Cyber criminal in hoodie under a light

We all want to ensure that our data is safe at all times. However, the current geopolitical situation and also economic crisis are contributing to an increase in cybercrime. According to gov.uk 39% of UK businesses identified an attack in 2022, the most common threat vector was phishing attempts (83%). Of the 39%, 21% identified a more sophisticated attack type like denial of access, data deletion or data corruption.

Statista interviewed businesses on the frequency of attacks and  21% had recorded an attack once, 27% were attacked less than once a month, 18% fell victim once a month where 15% experienced an attack once a week, 8% once or several times a day and 3% didn’t know if they had been attacked.

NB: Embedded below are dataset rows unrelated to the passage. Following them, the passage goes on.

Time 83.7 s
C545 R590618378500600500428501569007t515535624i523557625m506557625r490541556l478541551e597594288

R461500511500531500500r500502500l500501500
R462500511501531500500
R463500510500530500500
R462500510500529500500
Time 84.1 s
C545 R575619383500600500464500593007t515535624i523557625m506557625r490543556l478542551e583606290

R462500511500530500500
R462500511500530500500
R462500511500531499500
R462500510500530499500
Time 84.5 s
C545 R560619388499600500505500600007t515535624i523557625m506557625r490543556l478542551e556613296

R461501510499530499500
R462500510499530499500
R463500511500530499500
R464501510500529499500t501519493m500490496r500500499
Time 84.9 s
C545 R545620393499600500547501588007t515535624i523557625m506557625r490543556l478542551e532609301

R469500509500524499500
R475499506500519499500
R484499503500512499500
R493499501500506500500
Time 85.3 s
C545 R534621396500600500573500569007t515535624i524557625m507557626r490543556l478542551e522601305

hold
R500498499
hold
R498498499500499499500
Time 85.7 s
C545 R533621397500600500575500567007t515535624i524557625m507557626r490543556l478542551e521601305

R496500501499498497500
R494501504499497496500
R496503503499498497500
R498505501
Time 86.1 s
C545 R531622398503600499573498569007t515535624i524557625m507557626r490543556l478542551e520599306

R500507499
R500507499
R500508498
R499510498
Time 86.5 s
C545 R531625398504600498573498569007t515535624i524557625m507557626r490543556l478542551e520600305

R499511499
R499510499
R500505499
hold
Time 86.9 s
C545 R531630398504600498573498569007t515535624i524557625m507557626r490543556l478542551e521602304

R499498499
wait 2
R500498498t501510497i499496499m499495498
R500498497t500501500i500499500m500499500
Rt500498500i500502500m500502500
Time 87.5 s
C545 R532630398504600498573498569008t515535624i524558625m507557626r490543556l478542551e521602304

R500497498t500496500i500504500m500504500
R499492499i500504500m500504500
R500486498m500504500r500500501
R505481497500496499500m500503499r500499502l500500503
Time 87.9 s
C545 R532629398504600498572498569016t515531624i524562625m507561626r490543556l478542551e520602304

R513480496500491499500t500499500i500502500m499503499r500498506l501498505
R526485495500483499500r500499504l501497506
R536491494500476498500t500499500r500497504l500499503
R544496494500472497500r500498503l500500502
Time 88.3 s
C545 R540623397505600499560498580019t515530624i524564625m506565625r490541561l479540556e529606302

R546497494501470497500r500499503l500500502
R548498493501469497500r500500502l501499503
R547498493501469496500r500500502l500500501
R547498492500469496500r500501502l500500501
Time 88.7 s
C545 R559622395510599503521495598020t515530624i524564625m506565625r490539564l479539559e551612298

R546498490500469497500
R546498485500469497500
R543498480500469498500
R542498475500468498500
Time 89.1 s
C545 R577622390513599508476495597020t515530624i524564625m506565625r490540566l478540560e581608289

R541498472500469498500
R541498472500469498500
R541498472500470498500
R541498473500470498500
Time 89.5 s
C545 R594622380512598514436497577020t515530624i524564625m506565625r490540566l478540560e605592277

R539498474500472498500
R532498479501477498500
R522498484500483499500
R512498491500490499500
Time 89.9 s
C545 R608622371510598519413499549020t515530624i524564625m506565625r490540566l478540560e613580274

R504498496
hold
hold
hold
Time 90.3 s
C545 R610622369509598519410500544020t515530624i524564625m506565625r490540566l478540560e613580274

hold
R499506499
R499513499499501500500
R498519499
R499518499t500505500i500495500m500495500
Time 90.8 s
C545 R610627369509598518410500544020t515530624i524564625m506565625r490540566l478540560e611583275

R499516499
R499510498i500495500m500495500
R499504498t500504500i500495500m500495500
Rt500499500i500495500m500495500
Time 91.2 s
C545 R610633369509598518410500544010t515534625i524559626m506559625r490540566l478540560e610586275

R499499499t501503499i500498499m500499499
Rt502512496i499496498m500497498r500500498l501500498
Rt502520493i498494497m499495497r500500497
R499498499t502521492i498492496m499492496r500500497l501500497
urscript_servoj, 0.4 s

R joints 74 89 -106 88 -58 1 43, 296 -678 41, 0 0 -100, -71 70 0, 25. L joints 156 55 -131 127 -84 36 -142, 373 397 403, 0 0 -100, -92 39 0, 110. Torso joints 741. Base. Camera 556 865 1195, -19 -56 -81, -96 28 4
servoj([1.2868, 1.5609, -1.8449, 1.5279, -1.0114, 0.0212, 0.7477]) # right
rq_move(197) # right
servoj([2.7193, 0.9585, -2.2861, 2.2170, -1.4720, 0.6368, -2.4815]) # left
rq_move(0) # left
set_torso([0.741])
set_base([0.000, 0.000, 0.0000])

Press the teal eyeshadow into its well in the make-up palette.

Now, these numbers may not tell you much but the latest update by IT governance show that 2023 is seeing a rise in different types of attacks.  In January alone there were 277 million data breaches and cyber-attacks, by March the number was around 300 million data breaches and cyber attacks in total this year.

How does this affect you?

Data breaches and cyber attacks can be devastating for any business. When a data breach happens you lose invaluable data that can put not only you and your staff at risk but also your customers. Another scenario is that the hackers leak the data or sell it forward which results in compromising your operations and your customers’ security. Both scenarios result often in financial loss and damage to brand and customer relationships.

The impact of cyber attacks on your business varies from halting operations to denying access to programs, email or even computers. According to Statista, 70% didn’t require any recovery time at all after a cyber attack. However, 8% recorded disruption of less than a week and 1% recorded a recovery time of over a month.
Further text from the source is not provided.